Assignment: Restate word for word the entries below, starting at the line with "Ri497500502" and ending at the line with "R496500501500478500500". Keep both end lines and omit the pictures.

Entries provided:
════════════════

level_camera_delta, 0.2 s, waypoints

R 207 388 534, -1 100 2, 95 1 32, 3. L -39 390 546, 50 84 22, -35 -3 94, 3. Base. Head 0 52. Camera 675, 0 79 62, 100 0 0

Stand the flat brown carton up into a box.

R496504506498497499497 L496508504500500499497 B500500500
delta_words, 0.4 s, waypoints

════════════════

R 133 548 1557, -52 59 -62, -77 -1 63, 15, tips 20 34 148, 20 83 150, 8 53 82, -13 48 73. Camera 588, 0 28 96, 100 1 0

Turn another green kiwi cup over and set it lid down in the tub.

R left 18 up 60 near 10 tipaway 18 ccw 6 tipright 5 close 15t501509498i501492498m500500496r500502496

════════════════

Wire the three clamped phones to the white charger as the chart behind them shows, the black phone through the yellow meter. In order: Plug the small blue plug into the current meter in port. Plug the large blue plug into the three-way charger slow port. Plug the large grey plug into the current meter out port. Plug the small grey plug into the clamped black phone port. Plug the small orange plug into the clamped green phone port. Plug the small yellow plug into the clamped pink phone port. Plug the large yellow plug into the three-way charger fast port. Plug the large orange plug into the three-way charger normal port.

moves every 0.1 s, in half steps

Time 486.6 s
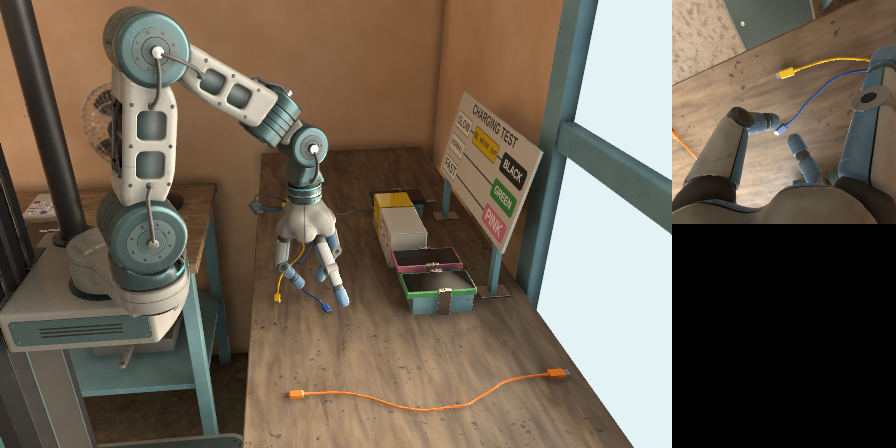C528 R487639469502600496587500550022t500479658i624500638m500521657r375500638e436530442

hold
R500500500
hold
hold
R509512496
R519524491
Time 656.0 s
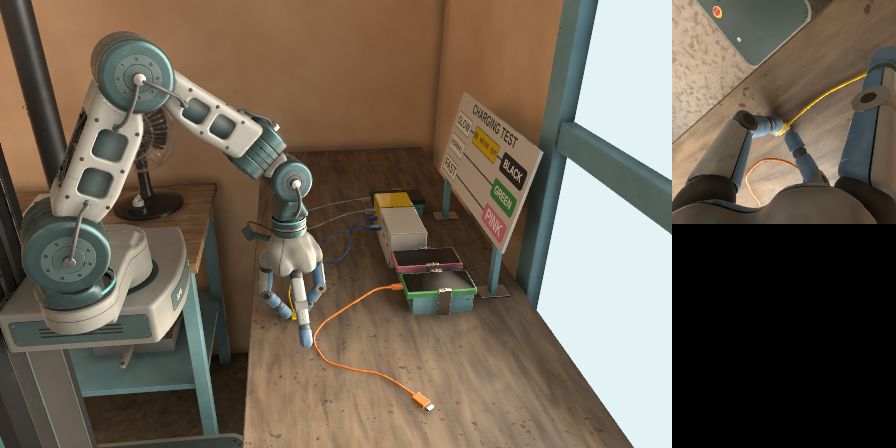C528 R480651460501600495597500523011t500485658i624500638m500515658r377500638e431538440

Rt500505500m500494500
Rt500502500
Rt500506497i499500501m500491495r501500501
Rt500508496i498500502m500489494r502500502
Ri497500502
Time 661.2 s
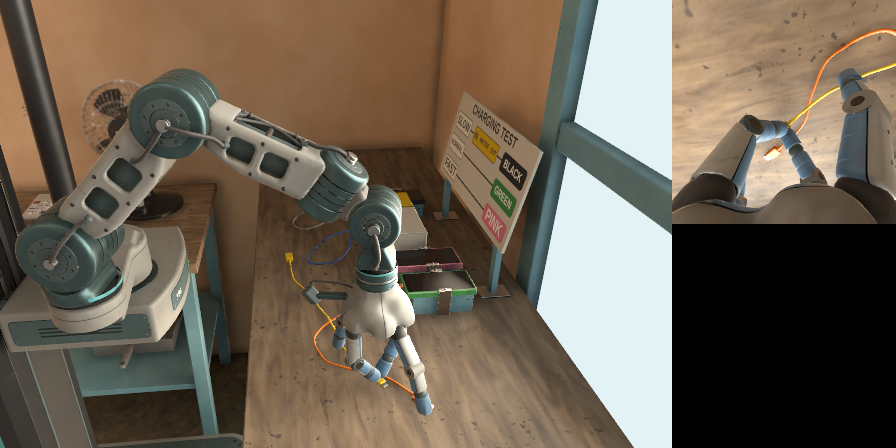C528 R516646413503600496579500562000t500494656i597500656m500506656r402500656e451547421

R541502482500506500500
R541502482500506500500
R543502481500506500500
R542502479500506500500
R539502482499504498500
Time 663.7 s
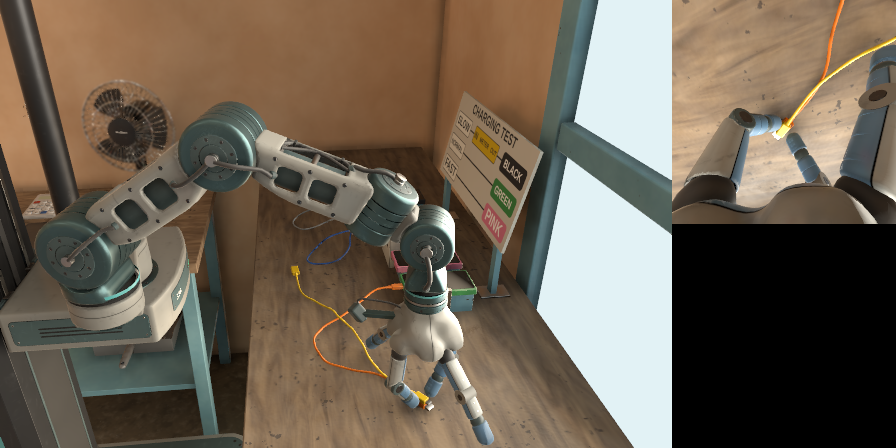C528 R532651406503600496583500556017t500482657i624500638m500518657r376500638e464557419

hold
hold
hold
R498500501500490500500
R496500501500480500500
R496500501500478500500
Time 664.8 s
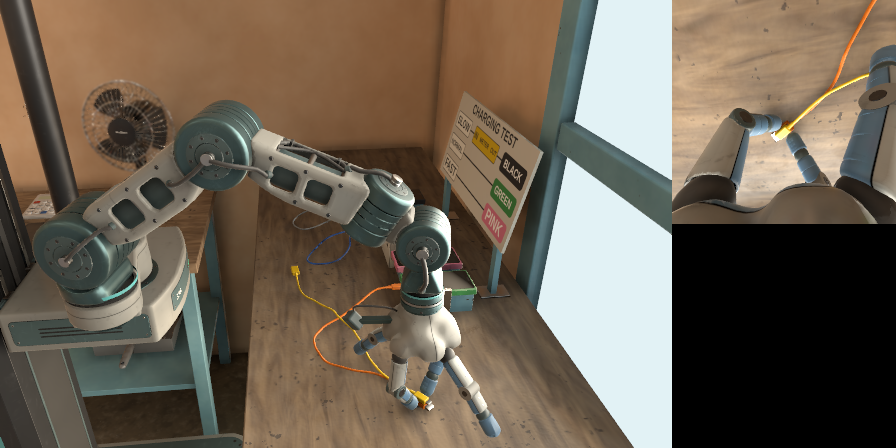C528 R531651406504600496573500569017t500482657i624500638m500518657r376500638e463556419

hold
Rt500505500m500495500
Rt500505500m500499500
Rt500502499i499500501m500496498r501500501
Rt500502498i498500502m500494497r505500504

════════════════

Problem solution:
Ri497500502
Time 661.2 s
C528 R516646413503600496579500562000t500494656i597500656m500506656r402500656e451547421

R541502482500506500500
R541502482500506500500
R543502481500506500500
R542502479500506500500
R539502482499504498500
Time 663.7 s
C528 R532651406503600496583500556017t500482657i624500638m500518657r376500638e464557419

hold
hold
hold
R498500501500490500500
R496500501500480500500
R496500501500478500500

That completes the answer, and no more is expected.